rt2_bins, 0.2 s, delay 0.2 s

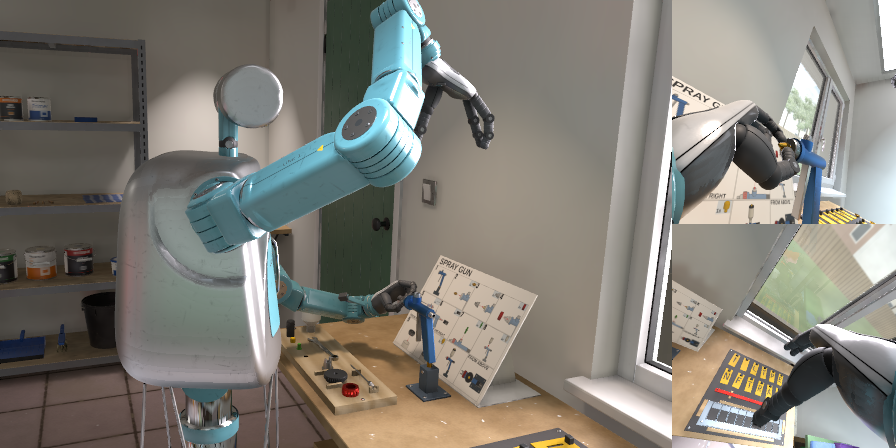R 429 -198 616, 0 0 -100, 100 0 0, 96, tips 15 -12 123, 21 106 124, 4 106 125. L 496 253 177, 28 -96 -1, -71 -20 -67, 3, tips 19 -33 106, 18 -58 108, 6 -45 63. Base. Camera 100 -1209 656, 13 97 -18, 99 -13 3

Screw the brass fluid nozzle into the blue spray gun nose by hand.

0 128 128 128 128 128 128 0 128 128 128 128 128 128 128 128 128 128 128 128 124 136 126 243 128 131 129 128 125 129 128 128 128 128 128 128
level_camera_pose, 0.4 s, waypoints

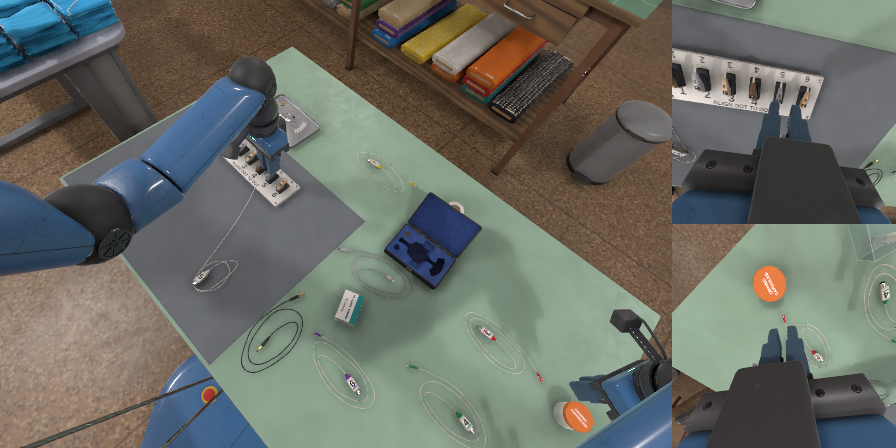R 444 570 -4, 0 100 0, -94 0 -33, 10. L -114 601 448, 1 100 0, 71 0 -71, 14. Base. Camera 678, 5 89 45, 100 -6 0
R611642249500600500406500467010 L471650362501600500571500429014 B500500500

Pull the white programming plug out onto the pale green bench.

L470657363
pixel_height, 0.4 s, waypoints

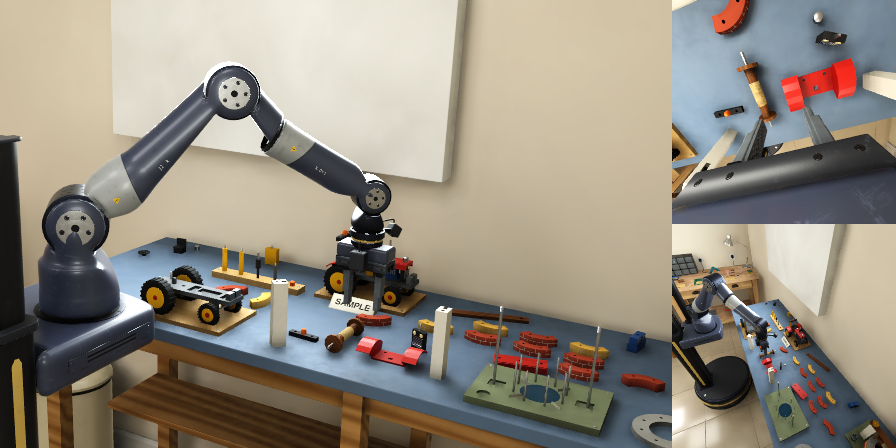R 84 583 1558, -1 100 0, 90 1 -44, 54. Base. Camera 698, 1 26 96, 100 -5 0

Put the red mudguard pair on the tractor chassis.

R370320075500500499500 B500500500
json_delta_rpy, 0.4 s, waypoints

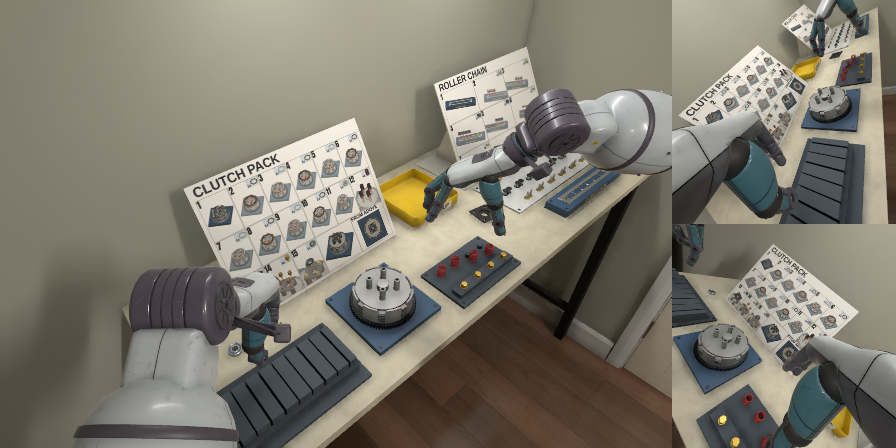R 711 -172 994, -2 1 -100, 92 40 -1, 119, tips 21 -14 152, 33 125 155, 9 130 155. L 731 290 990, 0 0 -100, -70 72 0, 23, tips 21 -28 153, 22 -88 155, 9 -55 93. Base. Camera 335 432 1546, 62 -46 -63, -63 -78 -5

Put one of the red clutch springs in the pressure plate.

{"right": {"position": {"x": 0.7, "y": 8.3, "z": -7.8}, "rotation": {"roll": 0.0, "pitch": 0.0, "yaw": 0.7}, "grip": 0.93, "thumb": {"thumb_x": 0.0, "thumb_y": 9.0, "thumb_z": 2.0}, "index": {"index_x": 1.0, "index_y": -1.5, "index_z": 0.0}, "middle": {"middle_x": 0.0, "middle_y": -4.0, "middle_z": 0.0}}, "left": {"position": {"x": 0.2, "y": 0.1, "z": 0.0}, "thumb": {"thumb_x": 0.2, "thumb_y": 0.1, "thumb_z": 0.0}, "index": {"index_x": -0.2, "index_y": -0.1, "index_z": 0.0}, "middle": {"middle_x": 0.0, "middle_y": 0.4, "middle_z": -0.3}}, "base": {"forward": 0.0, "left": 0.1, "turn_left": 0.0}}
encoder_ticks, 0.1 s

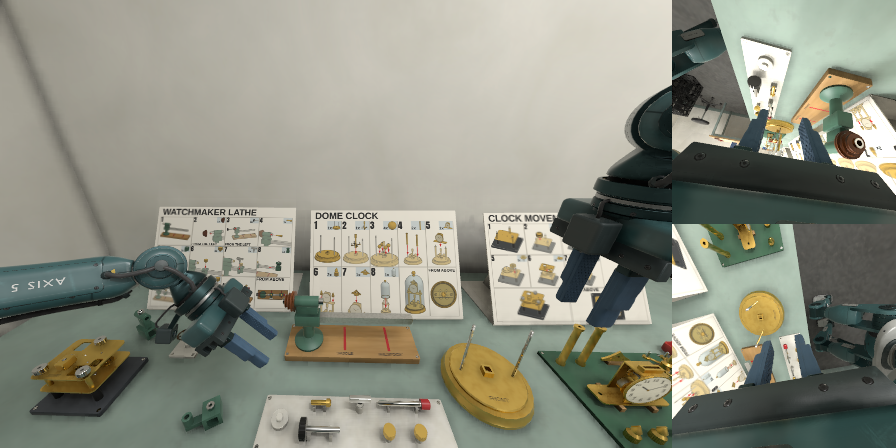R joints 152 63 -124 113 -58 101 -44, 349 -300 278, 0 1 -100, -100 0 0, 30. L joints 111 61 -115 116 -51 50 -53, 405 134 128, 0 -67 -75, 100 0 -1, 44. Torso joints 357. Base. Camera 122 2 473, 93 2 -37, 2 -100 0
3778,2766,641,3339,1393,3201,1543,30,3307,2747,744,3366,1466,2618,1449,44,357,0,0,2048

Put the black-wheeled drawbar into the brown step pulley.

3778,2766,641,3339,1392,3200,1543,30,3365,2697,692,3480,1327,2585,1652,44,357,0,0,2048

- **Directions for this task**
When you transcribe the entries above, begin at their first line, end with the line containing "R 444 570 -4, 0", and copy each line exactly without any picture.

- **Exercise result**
rt2_bins, 0.2 s, delay 0.2 s

R 429 -198 616, 0 0 -100, 100 0 0, 96, tips 15 -12 123, 21 106 124, 4 106 125. L 496 253 177, 28 -96 -1, -71 -20 -67, 3, tips 19 -33 106, 18 -58 108, 6 -45 63. Base. Camera 100 -1209 656, 13 97 -18, 99 -13 3

Screw the brass fluid nozzle into the blue spray gun nose by hand.

0 128 128 128 128 128 128 0 128 128 128 128 128 128 128 128 128 128 128 128 124 136 126 243 128 131 129 128 125 129 128 128 128 128 128 128
level_camera_pose, 0.4 s, waypoints

R 444 570 -4, 0 100 0, -94 0 -33, 10. L -114 601 448, 1 100 0, 71 0 -71, 14. Base. Camera 678, 5 89 45, 100 -6 0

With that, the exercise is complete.